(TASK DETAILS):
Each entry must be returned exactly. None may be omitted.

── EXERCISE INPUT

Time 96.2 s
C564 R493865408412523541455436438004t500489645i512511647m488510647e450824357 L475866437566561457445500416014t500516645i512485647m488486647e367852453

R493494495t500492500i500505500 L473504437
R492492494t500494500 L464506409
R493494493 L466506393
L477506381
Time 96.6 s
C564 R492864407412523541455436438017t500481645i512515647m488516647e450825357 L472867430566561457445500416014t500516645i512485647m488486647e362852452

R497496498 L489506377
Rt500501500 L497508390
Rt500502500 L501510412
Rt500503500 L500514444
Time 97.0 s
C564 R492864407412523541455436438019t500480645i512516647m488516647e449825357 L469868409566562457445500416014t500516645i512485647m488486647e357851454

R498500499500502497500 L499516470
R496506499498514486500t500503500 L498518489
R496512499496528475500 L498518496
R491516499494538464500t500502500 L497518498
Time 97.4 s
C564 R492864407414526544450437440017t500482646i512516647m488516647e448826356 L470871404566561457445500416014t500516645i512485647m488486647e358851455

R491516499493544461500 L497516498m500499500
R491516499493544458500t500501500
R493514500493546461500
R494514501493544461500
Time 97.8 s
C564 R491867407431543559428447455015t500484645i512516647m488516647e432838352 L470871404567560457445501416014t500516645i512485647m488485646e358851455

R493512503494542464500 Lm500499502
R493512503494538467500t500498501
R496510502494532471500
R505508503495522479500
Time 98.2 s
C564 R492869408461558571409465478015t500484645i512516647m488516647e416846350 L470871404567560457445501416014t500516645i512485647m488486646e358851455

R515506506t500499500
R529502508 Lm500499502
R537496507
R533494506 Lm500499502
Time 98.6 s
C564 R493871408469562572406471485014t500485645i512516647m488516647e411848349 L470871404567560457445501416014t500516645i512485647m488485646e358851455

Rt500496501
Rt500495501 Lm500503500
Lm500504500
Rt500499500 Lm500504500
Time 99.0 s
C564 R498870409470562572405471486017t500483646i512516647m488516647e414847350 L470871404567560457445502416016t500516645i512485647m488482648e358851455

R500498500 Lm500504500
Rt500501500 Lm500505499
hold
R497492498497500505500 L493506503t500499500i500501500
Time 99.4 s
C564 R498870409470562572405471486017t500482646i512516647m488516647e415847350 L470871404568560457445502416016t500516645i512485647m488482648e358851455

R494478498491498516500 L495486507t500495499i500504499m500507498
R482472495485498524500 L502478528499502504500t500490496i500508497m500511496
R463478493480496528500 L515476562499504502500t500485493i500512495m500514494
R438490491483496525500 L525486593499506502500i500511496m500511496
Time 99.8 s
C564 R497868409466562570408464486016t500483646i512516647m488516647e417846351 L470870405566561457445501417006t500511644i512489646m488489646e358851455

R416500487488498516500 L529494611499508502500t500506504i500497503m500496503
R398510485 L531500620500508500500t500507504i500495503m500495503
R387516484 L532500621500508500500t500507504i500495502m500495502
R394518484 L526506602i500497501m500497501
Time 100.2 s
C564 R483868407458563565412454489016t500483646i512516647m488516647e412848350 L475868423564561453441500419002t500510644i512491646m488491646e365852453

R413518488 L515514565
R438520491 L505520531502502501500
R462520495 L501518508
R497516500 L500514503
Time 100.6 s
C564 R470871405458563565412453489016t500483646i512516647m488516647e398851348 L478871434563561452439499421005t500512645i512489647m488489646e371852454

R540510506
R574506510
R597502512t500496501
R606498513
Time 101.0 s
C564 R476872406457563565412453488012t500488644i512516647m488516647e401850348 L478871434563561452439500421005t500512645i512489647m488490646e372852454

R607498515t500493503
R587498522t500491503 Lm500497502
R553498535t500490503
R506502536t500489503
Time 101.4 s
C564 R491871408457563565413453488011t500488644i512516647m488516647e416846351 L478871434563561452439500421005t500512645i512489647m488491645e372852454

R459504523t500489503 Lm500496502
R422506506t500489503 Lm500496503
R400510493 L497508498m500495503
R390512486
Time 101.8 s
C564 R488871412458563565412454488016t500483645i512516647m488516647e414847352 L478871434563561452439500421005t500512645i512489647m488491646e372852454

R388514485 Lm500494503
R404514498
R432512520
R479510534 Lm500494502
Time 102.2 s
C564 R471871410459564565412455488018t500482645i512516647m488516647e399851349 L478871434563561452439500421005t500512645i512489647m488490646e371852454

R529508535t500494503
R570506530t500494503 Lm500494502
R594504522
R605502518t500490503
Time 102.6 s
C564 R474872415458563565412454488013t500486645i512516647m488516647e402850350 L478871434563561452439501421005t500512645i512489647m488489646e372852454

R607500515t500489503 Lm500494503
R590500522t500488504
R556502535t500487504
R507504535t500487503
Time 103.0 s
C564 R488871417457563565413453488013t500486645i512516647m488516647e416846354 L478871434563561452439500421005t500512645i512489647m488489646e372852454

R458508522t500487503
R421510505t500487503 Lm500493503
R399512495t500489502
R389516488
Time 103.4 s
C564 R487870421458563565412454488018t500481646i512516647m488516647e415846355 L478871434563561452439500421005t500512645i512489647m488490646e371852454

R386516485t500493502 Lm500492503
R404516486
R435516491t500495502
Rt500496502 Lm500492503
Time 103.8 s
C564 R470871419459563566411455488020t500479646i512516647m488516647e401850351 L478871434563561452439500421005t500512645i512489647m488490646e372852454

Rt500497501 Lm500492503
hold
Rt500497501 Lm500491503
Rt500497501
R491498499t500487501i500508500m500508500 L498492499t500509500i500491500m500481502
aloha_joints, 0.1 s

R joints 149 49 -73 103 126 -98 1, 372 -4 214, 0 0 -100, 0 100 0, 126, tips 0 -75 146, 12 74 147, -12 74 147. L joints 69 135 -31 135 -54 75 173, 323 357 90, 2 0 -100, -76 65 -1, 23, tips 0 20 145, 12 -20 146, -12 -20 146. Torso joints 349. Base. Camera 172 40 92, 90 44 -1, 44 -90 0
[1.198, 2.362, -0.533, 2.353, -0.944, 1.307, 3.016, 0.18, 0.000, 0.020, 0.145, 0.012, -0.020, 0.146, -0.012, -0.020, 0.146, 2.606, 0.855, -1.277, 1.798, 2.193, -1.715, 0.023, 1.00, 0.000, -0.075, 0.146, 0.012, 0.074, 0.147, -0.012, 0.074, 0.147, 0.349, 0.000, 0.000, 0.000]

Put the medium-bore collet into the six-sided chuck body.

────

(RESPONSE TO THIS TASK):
Time 96.2 s
C564 R493865408412523541455436438004t500489645i512511647m488510647e450824357 L475866437566561457445500416014t500516645i512485647m488486647e367852453

R493494495t500492500i500505500 L473504437
R492492494t500494500 L464506409
R493494493 L466506393
L477506381
Time 96.6 s
C564 R492864407412523541455436438017t500481645i512515647m488516647e450825357 L472867430566561457445500416014t500516645i512485647m488486647e362852452

R497496498 L489506377
Rt500501500 L497508390
Rt500502500 L501510412
Rt500503500 L500514444
Time 97.0 s
C564 R492864407412523541455436438019t500480645i512516647m488516647e449825357 L469868409566562457445500416014t500516645i512485647m488486647e357851454

R498500499500502497500 L499516470
R496506499498514486500t500503500 L498518489
R496512499496528475500 L498518496
R491516499494538464500t500502500 L497518498
Time 97.4 s
C564 R492864407414526544450437440017t500482646i512516647m488516647e448826356 L470871404566561457445500416014t500516645i512485647m488486647e358851455

R491516499493544461500 L497516498m500499500
R491516499493544458500t500501500
R493514500493546461500
R494514501493544461500
Time 97.8 s
C564 R491867407431543559428447455015t500484645i512516647m488516647e432838352 L470871404567560457445501416014t500516645i512485647m488485646e358851455

R493512503494542464500 Lm500499502
R493512503494538467500t500498501
R496510502494532471500
R505508503495522479500
Time 98.2 s
C564 R492869408461558571409465478015t500484645i512516647m488516647e416846350 L470871404567560457445501416014t500516645i512485647m488486646e358851455

R515506506t500499500
R529502508 Lm500499502
R537496507
R533494506 Lm500499502
Time 98.6 s
C564 R493871408469562572406471485014t500485645i512516647m488516647e411848349 L470871404567560457445501416014t500516645i512485647m488485646e358851455

Rt500496501
Rt500495501 Lm500503500
Lm500504500
Rt500499500 Lm500504500
Time 99.0 s
C564 R498870409470562572405471486017t500483646i512516647m488516647e414847350 L470871404567560457445502416016t500516645i512485647m488482648e358851455

R500498500 Lm500504500
Rt500501500 Lm500505499
hold
R497492498497500505500 L493506503t500499500i500501500
Time 99.4 s
C564 R498870409470562572405471486017t500482646i512516647m488516647e415847350 L470871404568560457445502416016t500516645i512485647m488482648e358851455

R494478498491498516500 L495486507t500495499i500504499m500507498
R482472495485498524500 L502478528499502504500t500490496i500508497m500511496
R463478493480496528500 L515476562499504502500t500485493i500512495m500514494
R438490491483496525500 L525486593499506502500i500511496m500511496
Time 99.8 s
C564 R497868409466562570408464486016t500483646i512516647m488516647e417846351 L470870405566561457445501417006t500511644i512489646m488489646e358851455

R416500487488498516500 L529494611499508502500t500506504i500497503m500496503
R398510485 L531500620500508500500t500507504i500495503m500495503
R387516484 L532500621500508500500t500507504i500495502m500495502
R394518484 L526506602i500497501m500497501
Time 100.2 s
C564 R483868407458563565412454489016t500483646i512516647m488516647e412848350 L475868423564561453441500419002t500510644i512491646m488491646e365852453

R413518488 L515514565
R438520491 L505520531502502501500
R462520495 L501518508
R497516500 L500514503
Time 100.6 s
C564 R470871405458563565412453489016t500483646i512516647m488516647e398851348 L478871434563561452439499421005t500512645i512489647m488489646e371852454

R540510506
R574506510
R597502512t500496501
R606498513
Time 101.0 s
C564 R476872406457563565412453488012t500488644i512516647m488516647e401850348 L478871434563561452439500421005t500512645i512489647m488490646e372852454

R607498515t500493503
R587498522t500491503 Lm500497502
R553498535t500490503
R506502536t500489503
Time 101.4 s
C564 R491871408457563565413453488011t500488644i512516647m488516647e416846351 L478871434563561452439500421005t500512645i512489647m488491645e372852454

R459504523t500489503 Lm500496502
R422506506t500489503 Lm500496503
R400510493 L497508498m500495503
R390512486
Time 101.8 s
C564 R488871412458563565412454488016t500483645i512516647m488516647e414847352 L478871434563561452439500421005t500512645i512489647m488491646e372852454

R388514485 Lm500494503
R404514498
R432512520
R479510534 Lm500494502
Time 102.2 s
C564 R471871410459564565412455488018t500482645i512516647m488516647e399851349 L478871434563561452439500421005t500512645i512489647m488490646e371852454

R529508535t500494503
R570506530t500494503 Lm500494502
R594504522
R605502518t500490503
Time 102.6 s
C564 R474872415458563565412454488013t500486645i512516647m488516647e402850350 L478871434563561452439501421005t500512645i512489647m488489646e372852454

R607500515t500489503 Lm500494503
R590500522t500488504
R556502535t500487504
R507504535t500487503
Time 103.0 s
C564 R488871417457563565413453488013t500486645i512516647m488516647e416846354 L478871434563561452439500421005t500512645i512489647m488489646e372852454

R458508522t500487503
R421510505t500487503 Lm500493503
R399512495t500489502
R389516488
Time 103.4 s
C564 R487870421458563565412454488018t500481646i512516647m488516647e415846355 L478871434563561452439500421005t500512645i512489647m488490646e371852454

R386516485t500493502 Lm500492503
R404516486
R435516491t500495502
Rt500496502 Lm500492503
Time 103.8 s
C564 R470871419459563566411455488020t500479646i512516647m488516647e401850351 L478871434563561452439500421005t500512645i512489647m488490646e372852454

Rt500497501 Lm500492503
hold
Rt500497501 Lm500491503
Rt500497501
R491498499t500487501i500508500m500508500 L498492499t500509500i500491500m500481502
aloha_joints, 0.1 s

R joints 149 49 -73 103 126 -98 1, 372 -4 214, 0 0 -100, 0 100 0, 126, tips 0 -75 146, 12 74 147, -12 74 147. L joints 69 135 -31 135 -54 75 173, 323 357 90, 2 0 -100, -76 65 -1, 23, tips 0 20 145, 12 -20 146, -12 -20 146. Torso joints 349. Base. Camera 172 40 92, 90 44 -1, 44 -90 0
[1.198, 2.362, -0.533, 2.353, -0.944, 1.307, 3.016, 0.18, 0.000, 0.020, 0.145, 0.012, -0.020, 0.146, -0.012, -0.020, 0.146, 2.606, 0.855, -1.277, 1.798, 2.193, -1.715, 0.023, 1.00, 0.000, -0.075, 0.146, 0.012, 0.074, 0.147, -0.012, 0.074, 0.147, 0.349, 0.000, 0.000, 0.000]

Put the medium-bore collet into the six-sided chuck body.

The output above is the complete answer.